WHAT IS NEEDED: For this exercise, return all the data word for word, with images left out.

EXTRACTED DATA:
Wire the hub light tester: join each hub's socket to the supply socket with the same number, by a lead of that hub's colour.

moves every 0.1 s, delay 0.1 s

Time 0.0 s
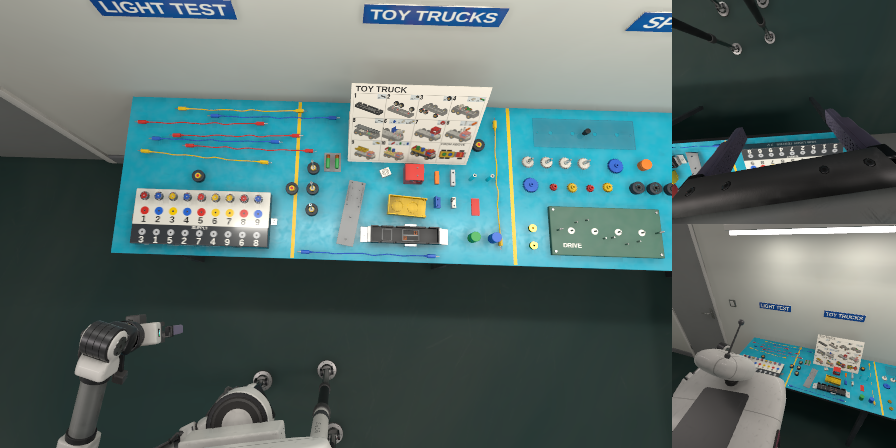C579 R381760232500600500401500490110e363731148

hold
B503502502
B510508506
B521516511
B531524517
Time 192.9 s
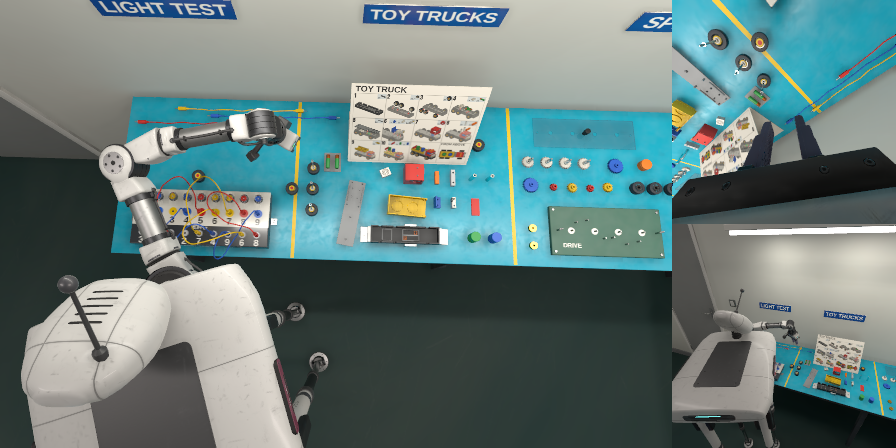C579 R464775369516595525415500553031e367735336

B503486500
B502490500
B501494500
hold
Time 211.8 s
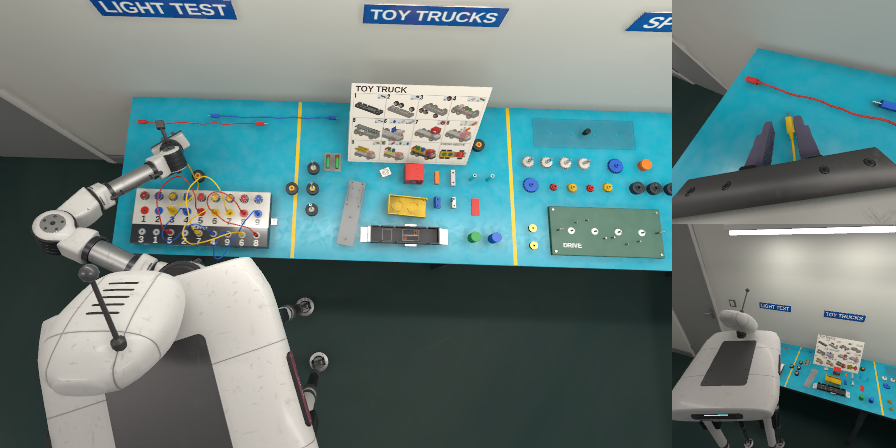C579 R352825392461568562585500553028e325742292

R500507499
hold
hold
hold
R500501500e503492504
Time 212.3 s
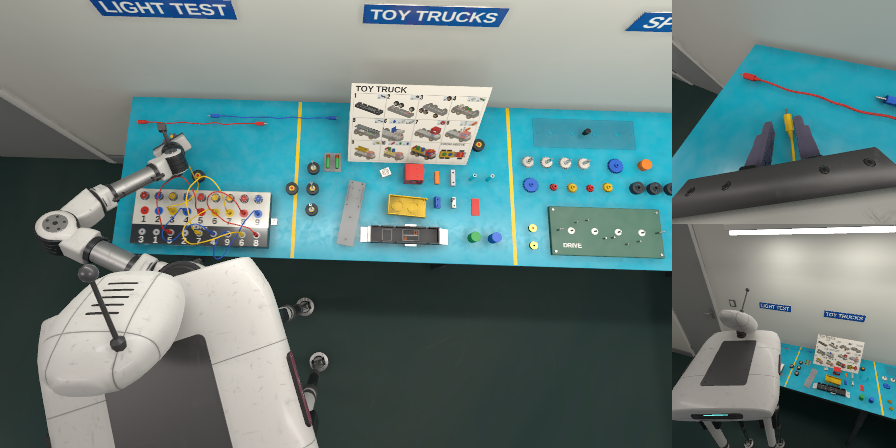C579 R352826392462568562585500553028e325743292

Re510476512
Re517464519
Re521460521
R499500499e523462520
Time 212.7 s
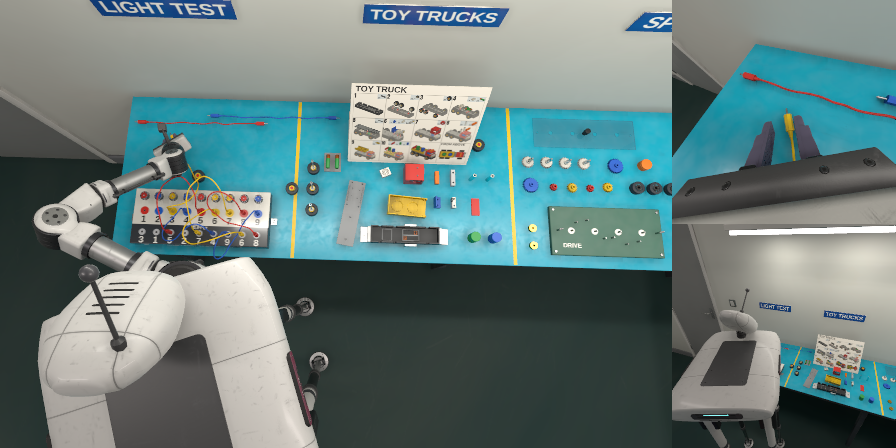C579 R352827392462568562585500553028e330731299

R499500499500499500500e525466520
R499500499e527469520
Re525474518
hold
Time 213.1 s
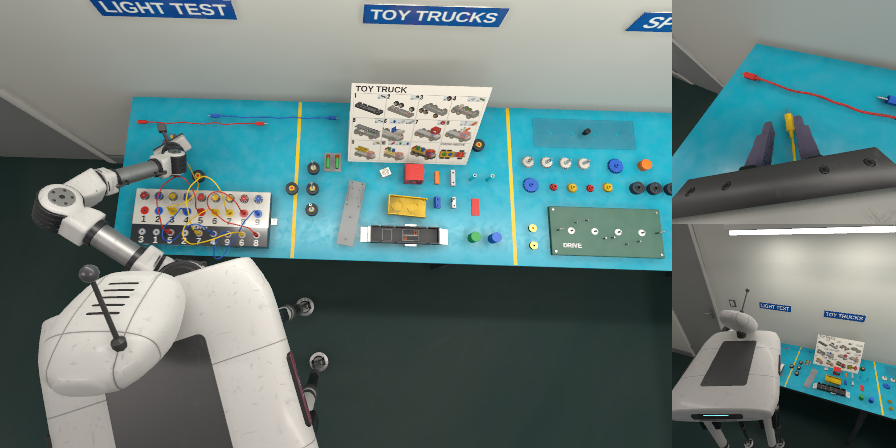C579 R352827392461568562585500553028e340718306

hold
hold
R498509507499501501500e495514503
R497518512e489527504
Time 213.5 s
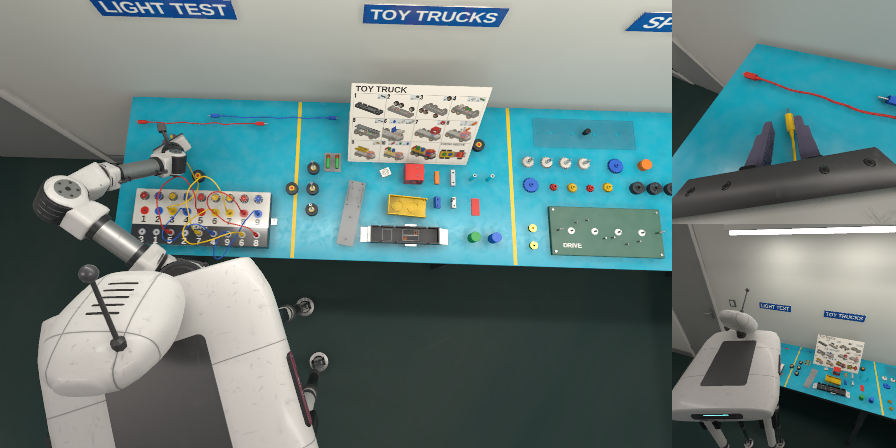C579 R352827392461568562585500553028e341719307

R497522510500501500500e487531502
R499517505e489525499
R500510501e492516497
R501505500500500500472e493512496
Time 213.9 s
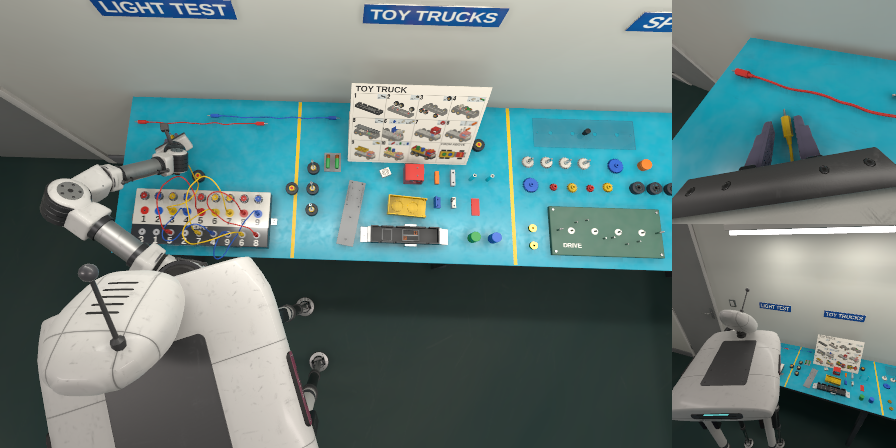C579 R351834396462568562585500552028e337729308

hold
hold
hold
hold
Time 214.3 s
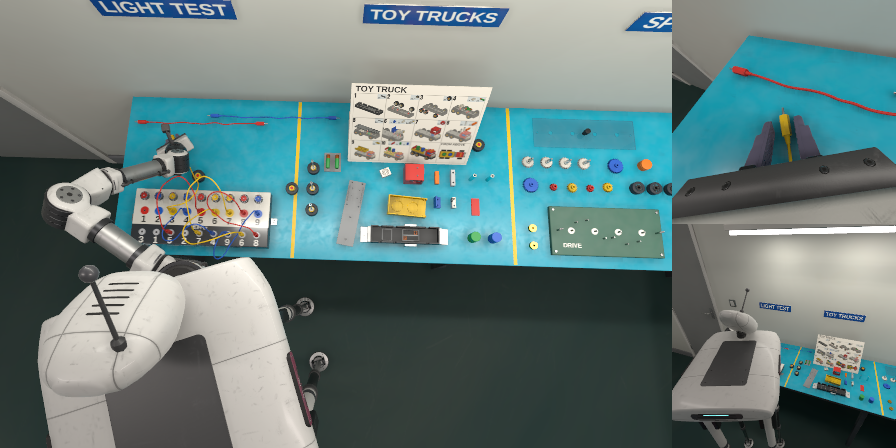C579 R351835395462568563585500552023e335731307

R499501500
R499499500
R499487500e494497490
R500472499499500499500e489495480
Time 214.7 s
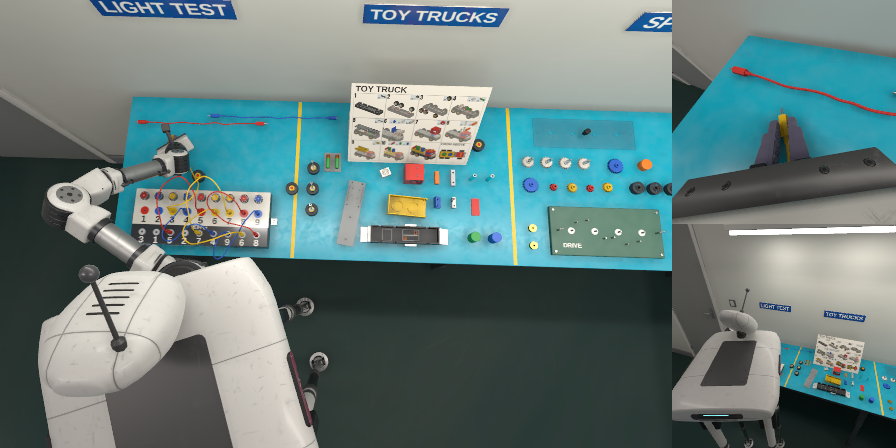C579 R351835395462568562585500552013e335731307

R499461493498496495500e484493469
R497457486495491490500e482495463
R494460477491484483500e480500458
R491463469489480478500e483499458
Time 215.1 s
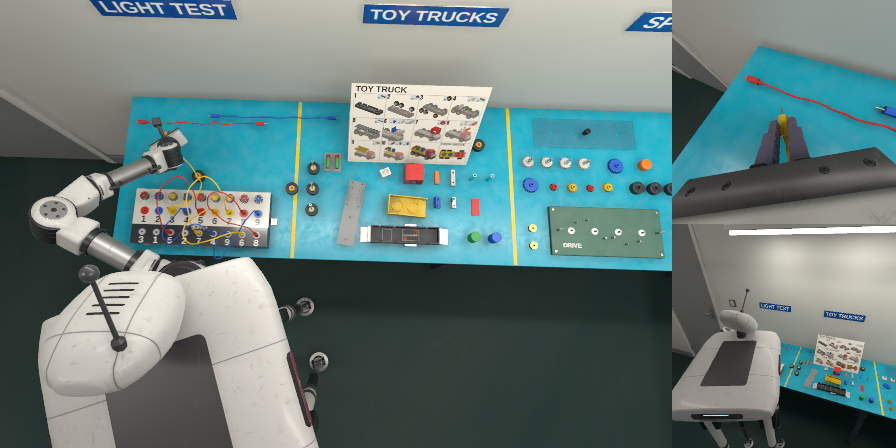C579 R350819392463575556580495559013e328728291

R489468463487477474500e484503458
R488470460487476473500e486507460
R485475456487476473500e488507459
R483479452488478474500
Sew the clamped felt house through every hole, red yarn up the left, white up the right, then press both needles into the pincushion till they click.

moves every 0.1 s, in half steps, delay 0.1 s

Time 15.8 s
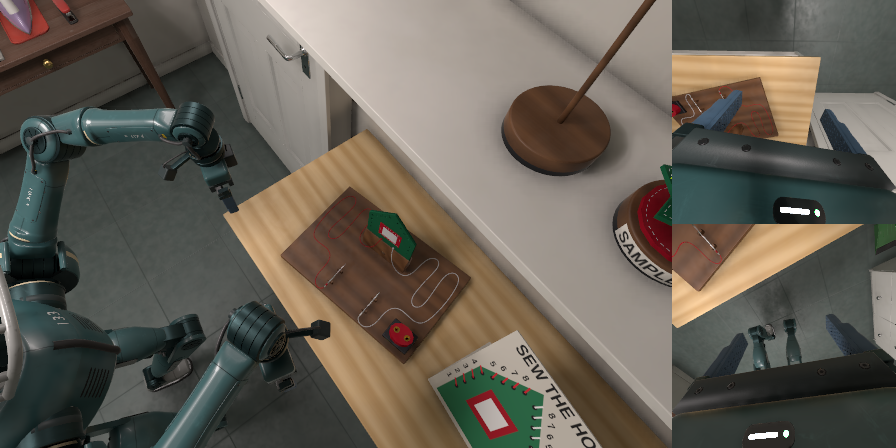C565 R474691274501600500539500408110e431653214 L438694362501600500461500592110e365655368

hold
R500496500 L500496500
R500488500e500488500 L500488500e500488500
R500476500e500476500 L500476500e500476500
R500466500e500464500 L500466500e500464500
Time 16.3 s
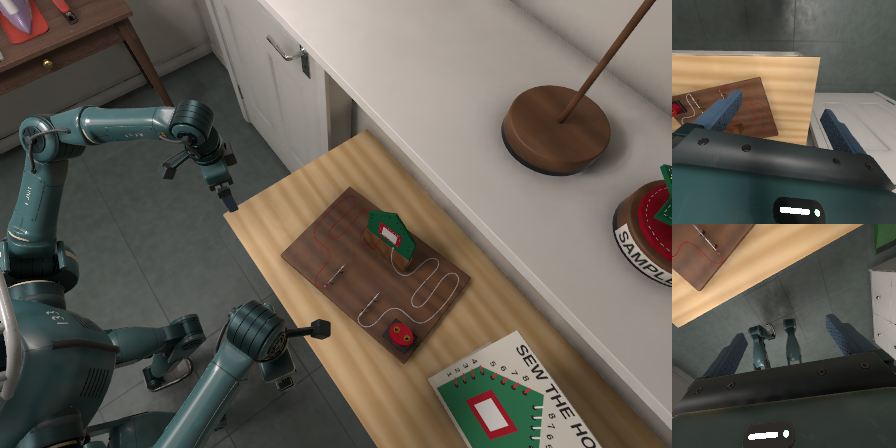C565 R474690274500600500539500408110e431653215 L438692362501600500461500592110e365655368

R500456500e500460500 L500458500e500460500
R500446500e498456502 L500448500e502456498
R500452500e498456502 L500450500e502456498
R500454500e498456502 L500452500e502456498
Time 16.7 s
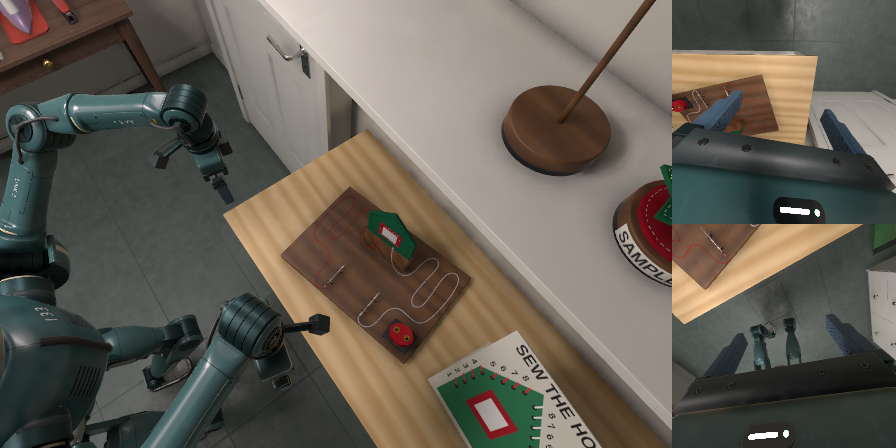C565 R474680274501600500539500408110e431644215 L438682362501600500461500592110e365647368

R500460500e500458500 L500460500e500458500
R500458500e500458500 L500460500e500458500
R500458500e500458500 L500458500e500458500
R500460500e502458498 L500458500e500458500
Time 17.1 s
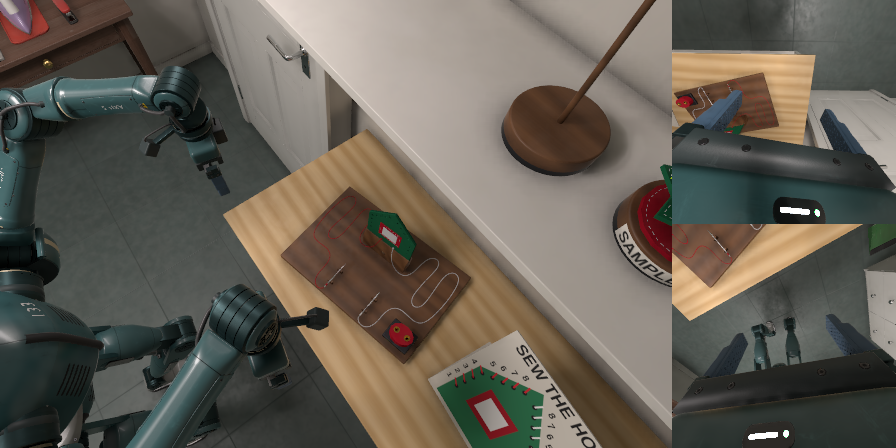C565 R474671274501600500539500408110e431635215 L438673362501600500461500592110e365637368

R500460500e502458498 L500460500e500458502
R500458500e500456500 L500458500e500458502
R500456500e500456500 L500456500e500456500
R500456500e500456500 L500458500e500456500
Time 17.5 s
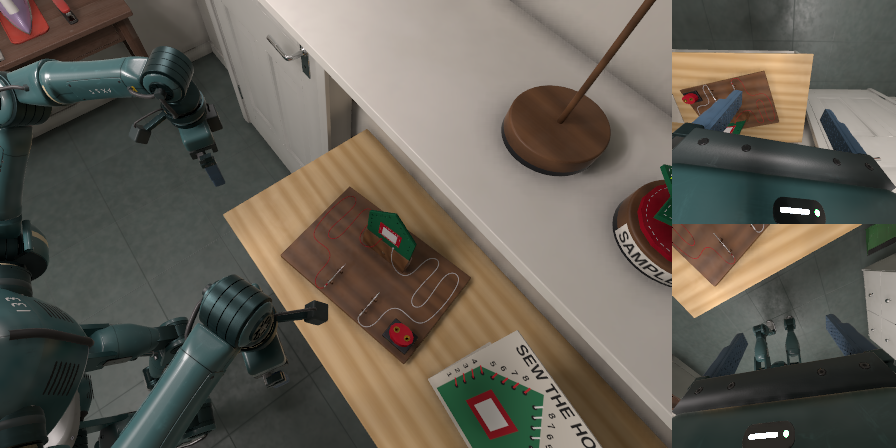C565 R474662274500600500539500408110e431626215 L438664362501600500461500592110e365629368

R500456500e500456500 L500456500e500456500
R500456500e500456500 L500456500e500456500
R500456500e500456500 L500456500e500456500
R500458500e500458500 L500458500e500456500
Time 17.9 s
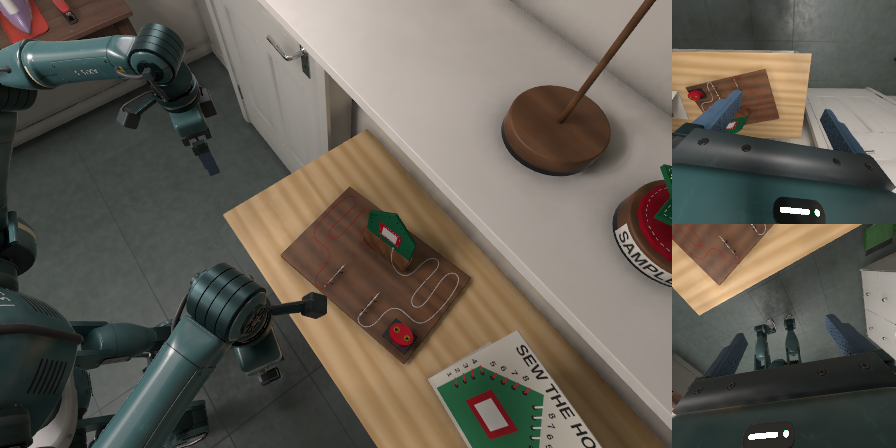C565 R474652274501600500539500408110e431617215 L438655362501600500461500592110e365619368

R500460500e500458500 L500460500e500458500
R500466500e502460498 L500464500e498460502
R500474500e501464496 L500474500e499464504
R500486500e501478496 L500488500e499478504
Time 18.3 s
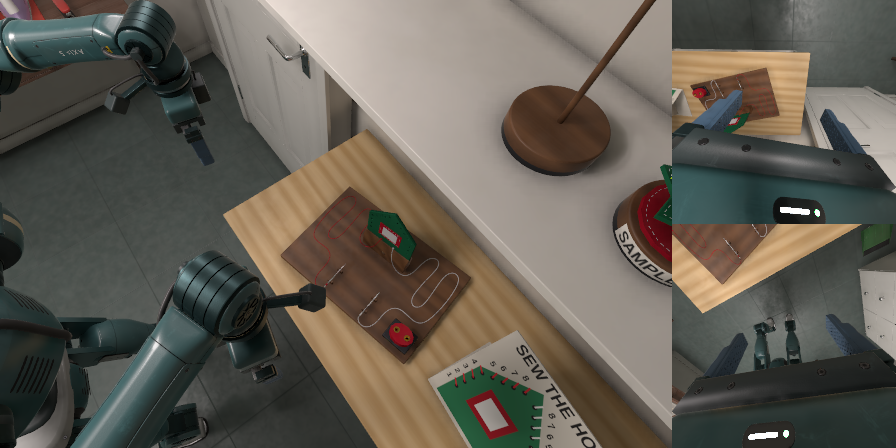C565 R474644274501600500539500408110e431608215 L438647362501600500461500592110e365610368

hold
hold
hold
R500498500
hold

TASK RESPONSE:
Wire the hub light tester: join each hub's socket to the supply socket with the same number, by a lead of that hub's colour.

moves every 0.1 s, delay 0.1 s

Time 0.0 s
C579 R381760232500600500401500490110e363731148

hold
B503502502
B510508506
B521516511
B531524517
Time 192.9 s
C579 R464775369516595525415500553031e367735336

B503486500
B502490500
B501494500
hold
Time 211.8 s
C579 R352825392461568562585500553028e325742292

R500507499
hold
hold
hold
R500501500e503492504
Time 212.3 s
C579 R352826392462568562585500553028e325743292

Re510476512
Re517464519
Re521460521
R499500499e523462520
Time 212.7 s
C579 R352827392462568562585500553028e330731299

R499500499500499500500e525466520
R499500499e527469520
Re525474518
hold
Time 213.1 s
C579 R352827392461568562585500553028e340718306

hold
hold
R498509507499501501500e495514503
R497518512e489527504
Time 213.5 s
C579 R352827392461568562585500553028e341719307

R497522510500501500500e487531502
R499517505e489525499
R500510501e492516497
R501505500500500500472e493512496
Time 213.9 s
C579 R351834396462568562585500552028e337729308

hold
hold
hold
hold
Time 214.3 s
C579 R351835395462568563585500552023e335731307

R499501500
R499499500
R499487500e494497490
R500472499499500499500e489495480
Time 214.7 s
C579 R351835395462568562585500552013e335731307

R499461493498496495500e484493469
R497457486495491490500e482495463
R494460477491484483500e480500458
R491463469489480478500e483499458
Time 215.1 s
C579 R350819392463575556580495559013e328728291

R489468463487477474500e484503458
R488470460487476473500e486507460
R485475456487476473500e488507459
R483479452488478474500
Sew the clamped felt house through every hole, red yarn up the left, white up the right, then press both needles into the pincushion till they click.

moves every 0.1 s, in half steps, delay 0.1 s

Time 15.8 s
C565 R474691274501600500539500408110e431653214 L438694362501600500461500592110e365655368

hold
R500496500 L500496500
R500488500e500488500 L500488500e500488500
R500476500e500476500 L500476500e500476500
R500466500e500464500 L500466500e500464500
Time 16.3 s
C565 R474690274500600500539500408110e431653215 L438692362501600500461500592110e365655368

R500456500e500460500 L500458500e500460500
R500446500e498456502 L500448500e502456498
R500452500e498456502 L500450500e502456498
R500454500e498456502 L500452500e502456498
Time 16.7 s
C565 R474680274501600500539500408110e431644215 L438682362501600500461500592110e365647368

R500460500e500458500 L500460500e500458500
R500458500e500458500 L500460500e500458500
R500458500e500458500 L500458500e500458500
R500460500e502458498 L500458500e500458500
Time 17.1 s
C565 R474671274501600500539500408110e431635215 L438673362501600500461500592110e365637368

R500460500e502458498 L500460500e500458502
R500458500e500456500 L500458500e500458502
R500456500e500456500 L500456500e500456500
R500456500e500456500 L500458500e500456500
Time 17.5 s
C565 R474662274500600500539500408110e431626215 L438664362501600500461500592110e365629368

R500456500e500456500 L500456500e500456500
R500456500e500456500 L500456500e500456500
R500456500e500456500 L500456500e500456500
R500458500e500458500 L500458500e500456500
Time 17.9 s
C565 R474652274501600500539500408110e431617215 L438655362501600500461500592110e365619368

R500460500e500458500 L500460500e500458500
R500466500e502460498 L500464500e498460502
R500474500e501464496 L500474500e499464504
R500486500e501478496 L500488500e499478504
Time 18.3 s
C565 R474644274501600500539500408110e431608215 L438647362501600500461500592110e365610368

hold
hold
hold
R500498500
hold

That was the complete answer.